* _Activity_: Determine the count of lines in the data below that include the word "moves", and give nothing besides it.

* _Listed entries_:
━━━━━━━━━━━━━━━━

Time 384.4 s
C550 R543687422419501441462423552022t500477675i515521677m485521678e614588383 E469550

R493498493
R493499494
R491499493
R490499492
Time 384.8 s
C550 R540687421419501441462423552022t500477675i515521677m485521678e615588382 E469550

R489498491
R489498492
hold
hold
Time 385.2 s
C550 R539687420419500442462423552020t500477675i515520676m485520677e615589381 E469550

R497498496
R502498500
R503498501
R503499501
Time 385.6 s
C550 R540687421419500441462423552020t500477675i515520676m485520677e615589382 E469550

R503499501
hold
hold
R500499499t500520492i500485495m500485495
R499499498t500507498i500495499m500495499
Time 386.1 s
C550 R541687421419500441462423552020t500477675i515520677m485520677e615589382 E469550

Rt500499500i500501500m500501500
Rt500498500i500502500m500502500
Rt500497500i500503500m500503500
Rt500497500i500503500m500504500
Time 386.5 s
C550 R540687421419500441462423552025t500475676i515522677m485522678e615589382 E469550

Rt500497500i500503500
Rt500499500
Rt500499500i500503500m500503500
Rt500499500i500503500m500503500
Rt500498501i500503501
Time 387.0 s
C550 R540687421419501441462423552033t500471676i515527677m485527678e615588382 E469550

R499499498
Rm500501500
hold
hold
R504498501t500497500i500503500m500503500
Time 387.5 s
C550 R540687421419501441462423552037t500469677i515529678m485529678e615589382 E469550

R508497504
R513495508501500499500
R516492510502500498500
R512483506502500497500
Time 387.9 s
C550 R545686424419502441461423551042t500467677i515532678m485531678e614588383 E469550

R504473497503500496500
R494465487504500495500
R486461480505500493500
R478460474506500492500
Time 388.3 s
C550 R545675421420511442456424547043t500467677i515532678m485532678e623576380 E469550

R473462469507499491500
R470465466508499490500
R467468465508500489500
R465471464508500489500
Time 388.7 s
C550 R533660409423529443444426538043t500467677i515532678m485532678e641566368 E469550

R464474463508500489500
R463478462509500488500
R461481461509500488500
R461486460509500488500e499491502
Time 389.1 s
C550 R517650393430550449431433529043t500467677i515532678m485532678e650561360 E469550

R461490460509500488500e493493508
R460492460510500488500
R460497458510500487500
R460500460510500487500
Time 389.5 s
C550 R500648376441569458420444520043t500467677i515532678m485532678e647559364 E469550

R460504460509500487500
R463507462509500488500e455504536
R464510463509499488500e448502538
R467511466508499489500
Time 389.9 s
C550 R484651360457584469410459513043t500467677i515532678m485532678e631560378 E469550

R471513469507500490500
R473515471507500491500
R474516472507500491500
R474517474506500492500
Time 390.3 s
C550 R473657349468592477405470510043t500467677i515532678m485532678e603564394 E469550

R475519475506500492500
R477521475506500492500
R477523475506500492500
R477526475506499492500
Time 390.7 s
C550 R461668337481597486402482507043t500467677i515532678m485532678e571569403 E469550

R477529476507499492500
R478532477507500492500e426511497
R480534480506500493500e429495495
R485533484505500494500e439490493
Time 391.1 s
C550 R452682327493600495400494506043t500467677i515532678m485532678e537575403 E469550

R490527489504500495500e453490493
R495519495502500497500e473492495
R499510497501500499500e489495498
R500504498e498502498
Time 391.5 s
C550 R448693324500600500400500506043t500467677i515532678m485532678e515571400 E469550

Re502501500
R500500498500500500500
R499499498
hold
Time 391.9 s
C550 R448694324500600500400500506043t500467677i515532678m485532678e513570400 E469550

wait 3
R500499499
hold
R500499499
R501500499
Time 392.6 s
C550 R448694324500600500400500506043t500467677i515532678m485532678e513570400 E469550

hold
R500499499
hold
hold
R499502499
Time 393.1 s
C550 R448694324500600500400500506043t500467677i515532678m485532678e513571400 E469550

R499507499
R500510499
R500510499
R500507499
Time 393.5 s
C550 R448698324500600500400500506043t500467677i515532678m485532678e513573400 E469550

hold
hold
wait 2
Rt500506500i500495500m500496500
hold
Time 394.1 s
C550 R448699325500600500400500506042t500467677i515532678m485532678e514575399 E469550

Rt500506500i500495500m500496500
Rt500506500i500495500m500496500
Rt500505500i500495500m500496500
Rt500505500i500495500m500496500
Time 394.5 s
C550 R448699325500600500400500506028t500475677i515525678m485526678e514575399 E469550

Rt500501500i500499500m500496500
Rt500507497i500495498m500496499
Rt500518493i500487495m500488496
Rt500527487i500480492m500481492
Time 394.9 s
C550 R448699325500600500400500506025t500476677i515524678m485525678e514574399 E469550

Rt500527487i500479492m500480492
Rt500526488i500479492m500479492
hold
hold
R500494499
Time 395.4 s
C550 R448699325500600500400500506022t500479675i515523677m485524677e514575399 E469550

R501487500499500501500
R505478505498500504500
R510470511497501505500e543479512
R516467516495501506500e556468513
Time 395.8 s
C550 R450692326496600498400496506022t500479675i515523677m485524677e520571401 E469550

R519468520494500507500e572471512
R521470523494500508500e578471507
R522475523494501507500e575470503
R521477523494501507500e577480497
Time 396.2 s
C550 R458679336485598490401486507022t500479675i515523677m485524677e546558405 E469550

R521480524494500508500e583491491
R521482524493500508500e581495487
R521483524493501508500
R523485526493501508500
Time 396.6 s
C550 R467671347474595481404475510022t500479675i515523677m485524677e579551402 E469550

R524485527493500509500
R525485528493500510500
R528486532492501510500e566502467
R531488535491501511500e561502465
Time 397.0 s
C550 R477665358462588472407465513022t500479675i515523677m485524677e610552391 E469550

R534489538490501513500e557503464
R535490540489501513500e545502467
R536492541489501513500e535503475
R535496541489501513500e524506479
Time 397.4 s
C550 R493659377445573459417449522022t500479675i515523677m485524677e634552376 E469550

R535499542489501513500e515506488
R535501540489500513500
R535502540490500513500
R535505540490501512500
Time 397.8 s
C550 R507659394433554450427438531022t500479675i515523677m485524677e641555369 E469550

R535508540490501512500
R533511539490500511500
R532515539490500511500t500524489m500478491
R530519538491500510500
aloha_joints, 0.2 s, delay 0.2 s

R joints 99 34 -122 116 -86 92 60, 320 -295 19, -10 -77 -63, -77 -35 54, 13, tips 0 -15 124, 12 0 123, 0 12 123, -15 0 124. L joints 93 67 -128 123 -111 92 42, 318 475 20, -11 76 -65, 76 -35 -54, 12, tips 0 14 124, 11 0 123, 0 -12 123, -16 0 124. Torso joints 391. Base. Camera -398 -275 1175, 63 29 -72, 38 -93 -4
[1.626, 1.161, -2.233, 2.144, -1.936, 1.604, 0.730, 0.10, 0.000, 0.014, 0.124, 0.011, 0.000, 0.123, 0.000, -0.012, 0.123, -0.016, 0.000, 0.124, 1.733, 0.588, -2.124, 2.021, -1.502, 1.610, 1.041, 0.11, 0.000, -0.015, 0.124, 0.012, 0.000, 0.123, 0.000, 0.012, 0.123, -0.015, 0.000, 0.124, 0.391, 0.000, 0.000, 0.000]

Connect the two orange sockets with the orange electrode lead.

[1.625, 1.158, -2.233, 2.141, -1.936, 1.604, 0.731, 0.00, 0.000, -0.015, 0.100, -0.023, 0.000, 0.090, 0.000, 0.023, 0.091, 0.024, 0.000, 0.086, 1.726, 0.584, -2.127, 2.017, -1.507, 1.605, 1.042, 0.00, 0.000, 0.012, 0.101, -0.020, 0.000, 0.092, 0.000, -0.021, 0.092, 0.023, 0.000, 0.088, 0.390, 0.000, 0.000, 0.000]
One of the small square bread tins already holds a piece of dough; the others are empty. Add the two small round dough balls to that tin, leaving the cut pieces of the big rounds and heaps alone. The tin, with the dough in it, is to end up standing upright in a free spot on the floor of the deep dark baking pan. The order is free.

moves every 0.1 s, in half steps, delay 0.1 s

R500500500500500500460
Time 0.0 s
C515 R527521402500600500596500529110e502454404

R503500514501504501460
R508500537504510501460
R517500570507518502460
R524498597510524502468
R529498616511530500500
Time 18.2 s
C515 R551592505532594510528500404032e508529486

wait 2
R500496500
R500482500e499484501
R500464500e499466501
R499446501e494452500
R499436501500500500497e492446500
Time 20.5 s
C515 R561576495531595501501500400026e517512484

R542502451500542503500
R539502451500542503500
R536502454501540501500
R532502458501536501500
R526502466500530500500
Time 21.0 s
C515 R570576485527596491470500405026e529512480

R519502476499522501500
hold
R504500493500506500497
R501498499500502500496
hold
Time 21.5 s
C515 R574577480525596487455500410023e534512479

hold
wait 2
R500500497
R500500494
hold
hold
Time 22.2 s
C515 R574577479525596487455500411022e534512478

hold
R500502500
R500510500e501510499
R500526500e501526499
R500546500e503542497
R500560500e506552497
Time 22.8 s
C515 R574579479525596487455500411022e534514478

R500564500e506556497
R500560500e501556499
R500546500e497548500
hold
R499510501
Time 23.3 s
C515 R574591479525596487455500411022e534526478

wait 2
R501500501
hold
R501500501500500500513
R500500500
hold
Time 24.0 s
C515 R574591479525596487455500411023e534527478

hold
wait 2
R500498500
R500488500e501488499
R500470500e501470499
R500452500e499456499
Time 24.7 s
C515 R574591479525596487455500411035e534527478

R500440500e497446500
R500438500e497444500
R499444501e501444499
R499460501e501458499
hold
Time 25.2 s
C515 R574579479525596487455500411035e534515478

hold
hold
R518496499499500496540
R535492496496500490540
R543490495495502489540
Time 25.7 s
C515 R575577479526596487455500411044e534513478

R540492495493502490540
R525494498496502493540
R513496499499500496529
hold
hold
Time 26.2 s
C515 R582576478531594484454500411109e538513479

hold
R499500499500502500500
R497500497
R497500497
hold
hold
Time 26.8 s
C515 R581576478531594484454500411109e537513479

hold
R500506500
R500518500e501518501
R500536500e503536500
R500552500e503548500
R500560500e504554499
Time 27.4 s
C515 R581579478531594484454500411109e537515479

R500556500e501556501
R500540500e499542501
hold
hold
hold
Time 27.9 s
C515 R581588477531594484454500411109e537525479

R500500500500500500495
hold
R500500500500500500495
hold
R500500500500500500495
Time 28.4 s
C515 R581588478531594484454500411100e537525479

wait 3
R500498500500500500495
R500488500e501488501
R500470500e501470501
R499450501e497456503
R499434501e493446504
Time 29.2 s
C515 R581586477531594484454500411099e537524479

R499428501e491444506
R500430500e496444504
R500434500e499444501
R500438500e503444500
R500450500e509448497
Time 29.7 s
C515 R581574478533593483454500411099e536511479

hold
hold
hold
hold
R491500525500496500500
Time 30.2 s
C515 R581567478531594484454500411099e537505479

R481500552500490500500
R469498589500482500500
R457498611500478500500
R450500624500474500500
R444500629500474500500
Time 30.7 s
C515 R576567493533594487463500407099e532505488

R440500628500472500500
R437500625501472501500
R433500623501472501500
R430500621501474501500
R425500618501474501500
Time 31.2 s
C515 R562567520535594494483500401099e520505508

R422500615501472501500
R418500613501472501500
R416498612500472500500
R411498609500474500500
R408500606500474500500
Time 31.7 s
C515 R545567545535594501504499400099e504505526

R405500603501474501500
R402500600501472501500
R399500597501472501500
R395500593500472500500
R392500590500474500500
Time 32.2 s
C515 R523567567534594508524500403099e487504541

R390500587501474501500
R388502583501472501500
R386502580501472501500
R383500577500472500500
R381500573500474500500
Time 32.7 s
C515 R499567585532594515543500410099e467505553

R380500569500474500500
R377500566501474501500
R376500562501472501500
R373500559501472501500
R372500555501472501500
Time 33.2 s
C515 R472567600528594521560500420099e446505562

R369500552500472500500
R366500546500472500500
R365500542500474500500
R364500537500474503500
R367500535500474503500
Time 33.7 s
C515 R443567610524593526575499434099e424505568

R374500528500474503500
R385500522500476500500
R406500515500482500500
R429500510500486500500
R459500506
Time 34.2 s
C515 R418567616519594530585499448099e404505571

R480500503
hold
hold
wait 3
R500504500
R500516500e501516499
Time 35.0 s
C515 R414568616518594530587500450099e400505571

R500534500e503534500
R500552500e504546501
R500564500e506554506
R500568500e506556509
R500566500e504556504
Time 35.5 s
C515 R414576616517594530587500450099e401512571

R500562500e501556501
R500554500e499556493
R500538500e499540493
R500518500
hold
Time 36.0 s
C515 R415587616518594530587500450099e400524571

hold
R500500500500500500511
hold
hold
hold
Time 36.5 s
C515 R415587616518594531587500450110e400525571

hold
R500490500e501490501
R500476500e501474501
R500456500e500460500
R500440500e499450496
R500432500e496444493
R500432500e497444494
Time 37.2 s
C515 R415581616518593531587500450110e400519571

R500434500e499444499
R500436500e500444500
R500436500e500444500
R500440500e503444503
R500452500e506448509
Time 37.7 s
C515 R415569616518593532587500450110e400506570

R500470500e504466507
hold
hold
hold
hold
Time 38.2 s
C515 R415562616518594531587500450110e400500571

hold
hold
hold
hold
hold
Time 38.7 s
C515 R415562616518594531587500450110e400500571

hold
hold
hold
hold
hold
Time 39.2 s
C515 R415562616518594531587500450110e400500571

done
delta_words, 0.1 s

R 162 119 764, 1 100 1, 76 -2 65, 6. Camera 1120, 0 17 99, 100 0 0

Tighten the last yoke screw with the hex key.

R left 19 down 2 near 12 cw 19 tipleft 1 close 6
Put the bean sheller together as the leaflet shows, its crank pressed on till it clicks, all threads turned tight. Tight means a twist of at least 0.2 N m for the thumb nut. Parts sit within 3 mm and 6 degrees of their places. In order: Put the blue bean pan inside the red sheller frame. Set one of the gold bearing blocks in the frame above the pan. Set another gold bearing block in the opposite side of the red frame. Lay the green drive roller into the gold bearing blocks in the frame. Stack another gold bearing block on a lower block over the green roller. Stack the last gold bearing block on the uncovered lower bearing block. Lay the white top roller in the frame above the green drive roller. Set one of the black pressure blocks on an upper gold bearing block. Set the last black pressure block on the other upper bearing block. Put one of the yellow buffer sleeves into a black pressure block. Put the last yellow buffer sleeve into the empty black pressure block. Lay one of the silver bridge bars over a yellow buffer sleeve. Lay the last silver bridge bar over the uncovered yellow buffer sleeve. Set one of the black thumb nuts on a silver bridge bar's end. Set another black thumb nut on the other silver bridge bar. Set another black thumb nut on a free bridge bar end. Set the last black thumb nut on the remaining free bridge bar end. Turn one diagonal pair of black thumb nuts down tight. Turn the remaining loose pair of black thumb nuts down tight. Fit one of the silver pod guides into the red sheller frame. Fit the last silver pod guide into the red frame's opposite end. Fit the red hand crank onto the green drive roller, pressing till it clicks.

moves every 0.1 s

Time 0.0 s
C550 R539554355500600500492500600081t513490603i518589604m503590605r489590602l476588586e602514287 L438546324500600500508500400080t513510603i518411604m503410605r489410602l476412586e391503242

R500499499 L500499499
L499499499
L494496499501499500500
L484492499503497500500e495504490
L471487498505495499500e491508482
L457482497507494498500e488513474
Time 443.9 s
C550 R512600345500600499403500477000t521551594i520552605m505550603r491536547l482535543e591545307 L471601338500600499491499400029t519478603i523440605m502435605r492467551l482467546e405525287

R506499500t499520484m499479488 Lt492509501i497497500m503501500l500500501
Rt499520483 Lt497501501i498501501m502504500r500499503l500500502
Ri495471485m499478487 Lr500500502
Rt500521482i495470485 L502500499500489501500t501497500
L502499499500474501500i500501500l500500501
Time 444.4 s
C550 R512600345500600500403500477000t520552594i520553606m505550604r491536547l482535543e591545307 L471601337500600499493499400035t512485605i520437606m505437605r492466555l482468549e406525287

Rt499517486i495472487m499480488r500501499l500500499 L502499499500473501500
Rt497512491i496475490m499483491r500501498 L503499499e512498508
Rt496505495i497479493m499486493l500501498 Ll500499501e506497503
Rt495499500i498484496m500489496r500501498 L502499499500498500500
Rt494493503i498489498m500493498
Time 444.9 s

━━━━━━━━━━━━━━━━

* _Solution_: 2